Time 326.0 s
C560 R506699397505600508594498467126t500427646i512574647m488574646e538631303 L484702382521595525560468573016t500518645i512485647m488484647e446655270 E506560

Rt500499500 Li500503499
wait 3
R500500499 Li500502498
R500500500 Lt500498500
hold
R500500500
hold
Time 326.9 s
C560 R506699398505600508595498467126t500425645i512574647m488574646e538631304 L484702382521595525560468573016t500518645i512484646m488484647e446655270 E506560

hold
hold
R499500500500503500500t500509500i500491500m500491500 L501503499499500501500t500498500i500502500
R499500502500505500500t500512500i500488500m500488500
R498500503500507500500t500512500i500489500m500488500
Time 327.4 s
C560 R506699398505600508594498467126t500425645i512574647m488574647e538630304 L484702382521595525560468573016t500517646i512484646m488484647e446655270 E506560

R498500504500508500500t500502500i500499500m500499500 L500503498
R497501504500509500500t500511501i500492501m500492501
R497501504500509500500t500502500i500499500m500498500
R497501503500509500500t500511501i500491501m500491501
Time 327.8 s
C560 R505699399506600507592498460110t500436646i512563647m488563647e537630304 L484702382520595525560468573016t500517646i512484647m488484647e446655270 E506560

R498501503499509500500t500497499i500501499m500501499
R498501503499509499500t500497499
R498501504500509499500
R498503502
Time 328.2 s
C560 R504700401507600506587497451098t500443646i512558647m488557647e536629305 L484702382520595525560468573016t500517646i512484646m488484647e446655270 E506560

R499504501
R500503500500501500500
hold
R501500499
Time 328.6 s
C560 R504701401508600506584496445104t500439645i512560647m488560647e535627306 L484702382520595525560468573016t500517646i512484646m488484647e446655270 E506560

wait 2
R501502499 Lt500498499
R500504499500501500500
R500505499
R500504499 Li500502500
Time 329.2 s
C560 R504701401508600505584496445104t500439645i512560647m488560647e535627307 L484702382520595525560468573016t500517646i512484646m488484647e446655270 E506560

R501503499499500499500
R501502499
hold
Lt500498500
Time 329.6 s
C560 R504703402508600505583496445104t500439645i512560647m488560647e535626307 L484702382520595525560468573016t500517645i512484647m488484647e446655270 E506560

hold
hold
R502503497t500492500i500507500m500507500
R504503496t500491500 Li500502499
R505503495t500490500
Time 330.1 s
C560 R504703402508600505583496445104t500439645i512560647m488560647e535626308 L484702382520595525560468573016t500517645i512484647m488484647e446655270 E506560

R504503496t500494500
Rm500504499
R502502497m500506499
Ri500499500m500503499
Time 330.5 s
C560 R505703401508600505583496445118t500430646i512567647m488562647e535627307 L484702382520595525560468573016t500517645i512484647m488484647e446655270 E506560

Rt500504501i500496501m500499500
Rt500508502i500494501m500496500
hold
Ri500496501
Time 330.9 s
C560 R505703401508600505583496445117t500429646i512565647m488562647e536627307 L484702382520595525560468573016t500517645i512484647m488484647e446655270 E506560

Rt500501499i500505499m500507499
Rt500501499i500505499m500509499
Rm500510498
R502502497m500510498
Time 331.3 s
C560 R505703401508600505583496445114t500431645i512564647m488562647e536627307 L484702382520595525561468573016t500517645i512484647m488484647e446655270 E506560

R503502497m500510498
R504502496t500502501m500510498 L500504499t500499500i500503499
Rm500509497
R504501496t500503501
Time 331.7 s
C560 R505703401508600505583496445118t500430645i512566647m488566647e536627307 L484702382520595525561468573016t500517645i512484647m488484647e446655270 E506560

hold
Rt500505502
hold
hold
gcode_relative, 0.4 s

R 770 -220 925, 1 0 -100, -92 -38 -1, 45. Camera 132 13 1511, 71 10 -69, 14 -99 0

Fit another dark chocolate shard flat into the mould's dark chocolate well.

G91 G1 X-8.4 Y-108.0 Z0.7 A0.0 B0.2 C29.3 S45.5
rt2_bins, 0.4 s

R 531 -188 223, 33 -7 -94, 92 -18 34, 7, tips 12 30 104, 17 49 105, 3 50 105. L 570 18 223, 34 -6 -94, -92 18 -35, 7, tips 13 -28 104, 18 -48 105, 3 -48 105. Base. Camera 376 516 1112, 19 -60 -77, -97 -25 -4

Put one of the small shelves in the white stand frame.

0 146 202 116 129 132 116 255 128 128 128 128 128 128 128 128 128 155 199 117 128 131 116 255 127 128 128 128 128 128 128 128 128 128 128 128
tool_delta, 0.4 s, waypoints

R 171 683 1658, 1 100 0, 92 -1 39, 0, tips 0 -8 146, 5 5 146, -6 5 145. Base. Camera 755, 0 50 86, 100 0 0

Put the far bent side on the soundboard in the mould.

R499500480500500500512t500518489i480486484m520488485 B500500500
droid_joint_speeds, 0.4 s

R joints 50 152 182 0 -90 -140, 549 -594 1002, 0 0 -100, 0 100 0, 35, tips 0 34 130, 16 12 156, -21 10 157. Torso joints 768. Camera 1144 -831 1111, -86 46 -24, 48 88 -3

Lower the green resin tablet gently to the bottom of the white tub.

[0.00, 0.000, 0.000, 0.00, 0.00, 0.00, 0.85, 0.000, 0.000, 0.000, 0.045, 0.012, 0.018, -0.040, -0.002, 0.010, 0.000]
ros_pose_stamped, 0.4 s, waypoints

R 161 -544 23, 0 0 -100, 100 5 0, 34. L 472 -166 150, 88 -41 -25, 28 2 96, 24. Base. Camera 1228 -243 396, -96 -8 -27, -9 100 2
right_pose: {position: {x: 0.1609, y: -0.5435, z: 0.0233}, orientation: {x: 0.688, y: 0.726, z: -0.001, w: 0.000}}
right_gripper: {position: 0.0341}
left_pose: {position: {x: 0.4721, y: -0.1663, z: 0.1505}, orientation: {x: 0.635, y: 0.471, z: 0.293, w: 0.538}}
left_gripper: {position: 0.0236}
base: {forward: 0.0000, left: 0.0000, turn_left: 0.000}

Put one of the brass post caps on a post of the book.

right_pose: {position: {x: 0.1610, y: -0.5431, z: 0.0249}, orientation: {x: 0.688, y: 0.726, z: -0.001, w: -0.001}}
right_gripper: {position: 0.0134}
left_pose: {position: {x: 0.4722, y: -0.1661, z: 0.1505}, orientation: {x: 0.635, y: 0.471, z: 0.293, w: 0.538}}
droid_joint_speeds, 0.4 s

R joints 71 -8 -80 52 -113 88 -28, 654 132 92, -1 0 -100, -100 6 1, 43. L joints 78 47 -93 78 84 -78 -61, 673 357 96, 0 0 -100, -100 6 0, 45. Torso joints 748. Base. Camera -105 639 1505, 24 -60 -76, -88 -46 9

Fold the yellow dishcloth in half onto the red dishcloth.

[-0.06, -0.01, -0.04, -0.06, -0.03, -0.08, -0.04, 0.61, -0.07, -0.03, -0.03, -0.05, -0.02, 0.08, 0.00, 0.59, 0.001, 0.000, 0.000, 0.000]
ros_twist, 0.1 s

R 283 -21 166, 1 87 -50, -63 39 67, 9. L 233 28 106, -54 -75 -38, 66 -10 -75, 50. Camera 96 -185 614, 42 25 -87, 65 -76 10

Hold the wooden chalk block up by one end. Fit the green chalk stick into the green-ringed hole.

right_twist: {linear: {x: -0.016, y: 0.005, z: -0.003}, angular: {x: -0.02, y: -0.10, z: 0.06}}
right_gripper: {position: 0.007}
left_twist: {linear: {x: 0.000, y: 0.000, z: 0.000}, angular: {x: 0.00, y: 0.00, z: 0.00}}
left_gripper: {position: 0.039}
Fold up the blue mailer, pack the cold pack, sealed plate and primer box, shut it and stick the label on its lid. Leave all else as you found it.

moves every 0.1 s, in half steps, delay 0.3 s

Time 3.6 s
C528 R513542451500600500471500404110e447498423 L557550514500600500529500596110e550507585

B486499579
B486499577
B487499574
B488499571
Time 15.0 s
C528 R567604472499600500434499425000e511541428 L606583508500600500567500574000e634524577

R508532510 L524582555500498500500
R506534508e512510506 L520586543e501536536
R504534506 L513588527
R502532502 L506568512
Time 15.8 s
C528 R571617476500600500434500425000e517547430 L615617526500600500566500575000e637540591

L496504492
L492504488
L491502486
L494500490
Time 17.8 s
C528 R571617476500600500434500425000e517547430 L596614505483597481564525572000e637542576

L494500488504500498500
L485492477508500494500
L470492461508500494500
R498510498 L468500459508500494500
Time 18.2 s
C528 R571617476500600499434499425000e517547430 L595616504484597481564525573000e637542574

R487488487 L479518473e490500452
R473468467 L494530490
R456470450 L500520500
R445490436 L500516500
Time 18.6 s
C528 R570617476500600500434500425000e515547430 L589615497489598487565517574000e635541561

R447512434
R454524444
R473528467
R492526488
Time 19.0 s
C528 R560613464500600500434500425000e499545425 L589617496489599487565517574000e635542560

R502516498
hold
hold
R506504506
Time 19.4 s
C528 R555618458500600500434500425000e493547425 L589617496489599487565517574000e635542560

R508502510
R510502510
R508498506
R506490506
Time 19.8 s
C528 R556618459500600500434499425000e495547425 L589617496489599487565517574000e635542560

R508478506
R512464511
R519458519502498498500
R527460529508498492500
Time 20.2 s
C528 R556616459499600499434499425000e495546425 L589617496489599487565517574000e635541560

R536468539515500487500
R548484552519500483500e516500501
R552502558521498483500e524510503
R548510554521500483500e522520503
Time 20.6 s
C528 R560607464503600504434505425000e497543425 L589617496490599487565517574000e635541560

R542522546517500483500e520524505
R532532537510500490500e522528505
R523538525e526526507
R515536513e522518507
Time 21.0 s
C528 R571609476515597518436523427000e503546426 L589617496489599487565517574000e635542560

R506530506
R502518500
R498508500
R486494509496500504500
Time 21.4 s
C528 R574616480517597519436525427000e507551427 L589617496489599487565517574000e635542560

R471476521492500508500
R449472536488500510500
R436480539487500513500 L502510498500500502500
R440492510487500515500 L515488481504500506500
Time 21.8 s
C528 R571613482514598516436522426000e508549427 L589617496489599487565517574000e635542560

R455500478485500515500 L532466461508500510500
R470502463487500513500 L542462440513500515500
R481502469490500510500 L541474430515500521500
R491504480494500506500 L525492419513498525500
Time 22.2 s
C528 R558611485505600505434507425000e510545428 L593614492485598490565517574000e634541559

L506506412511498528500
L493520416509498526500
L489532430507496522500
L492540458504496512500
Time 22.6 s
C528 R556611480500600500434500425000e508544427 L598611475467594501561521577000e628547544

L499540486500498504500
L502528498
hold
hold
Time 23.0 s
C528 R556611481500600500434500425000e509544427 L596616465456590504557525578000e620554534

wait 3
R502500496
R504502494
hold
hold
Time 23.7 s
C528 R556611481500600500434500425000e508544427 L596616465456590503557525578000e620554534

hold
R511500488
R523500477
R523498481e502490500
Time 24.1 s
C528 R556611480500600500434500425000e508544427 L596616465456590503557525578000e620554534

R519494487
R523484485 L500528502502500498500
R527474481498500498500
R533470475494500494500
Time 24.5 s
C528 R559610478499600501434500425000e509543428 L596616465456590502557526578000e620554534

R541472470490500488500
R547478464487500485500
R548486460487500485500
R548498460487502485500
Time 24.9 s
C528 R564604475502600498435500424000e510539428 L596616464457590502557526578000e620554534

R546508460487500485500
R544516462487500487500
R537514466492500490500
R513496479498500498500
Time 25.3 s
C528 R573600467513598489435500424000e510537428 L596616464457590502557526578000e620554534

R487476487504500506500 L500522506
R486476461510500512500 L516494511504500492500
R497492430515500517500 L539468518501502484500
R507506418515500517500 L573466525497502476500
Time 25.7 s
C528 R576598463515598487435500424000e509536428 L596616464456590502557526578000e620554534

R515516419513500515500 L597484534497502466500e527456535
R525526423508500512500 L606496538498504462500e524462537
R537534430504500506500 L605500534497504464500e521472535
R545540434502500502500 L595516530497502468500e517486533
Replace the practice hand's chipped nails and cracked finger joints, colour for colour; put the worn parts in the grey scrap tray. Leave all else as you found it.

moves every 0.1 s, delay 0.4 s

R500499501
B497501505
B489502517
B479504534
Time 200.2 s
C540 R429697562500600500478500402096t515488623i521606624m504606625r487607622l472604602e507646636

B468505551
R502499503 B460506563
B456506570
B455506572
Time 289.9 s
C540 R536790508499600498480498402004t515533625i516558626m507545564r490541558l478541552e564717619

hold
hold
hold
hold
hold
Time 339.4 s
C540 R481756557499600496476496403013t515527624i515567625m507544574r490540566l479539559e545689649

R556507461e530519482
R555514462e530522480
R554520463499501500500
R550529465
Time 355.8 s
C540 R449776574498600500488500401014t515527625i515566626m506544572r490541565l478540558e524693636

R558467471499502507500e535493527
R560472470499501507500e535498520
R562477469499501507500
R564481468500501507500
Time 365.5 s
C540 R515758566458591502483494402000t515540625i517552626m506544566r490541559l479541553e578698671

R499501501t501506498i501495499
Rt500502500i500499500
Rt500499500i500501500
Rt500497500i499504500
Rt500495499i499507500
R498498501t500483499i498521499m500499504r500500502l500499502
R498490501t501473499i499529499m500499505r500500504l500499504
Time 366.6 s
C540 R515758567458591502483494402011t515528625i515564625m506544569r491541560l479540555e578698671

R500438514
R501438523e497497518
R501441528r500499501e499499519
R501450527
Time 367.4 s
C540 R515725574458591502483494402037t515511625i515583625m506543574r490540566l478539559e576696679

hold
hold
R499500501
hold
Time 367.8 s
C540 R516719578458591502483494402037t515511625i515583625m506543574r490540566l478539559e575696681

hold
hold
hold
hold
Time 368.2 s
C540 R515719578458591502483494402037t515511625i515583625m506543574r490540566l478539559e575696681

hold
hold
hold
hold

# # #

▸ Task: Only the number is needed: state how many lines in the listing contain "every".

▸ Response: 2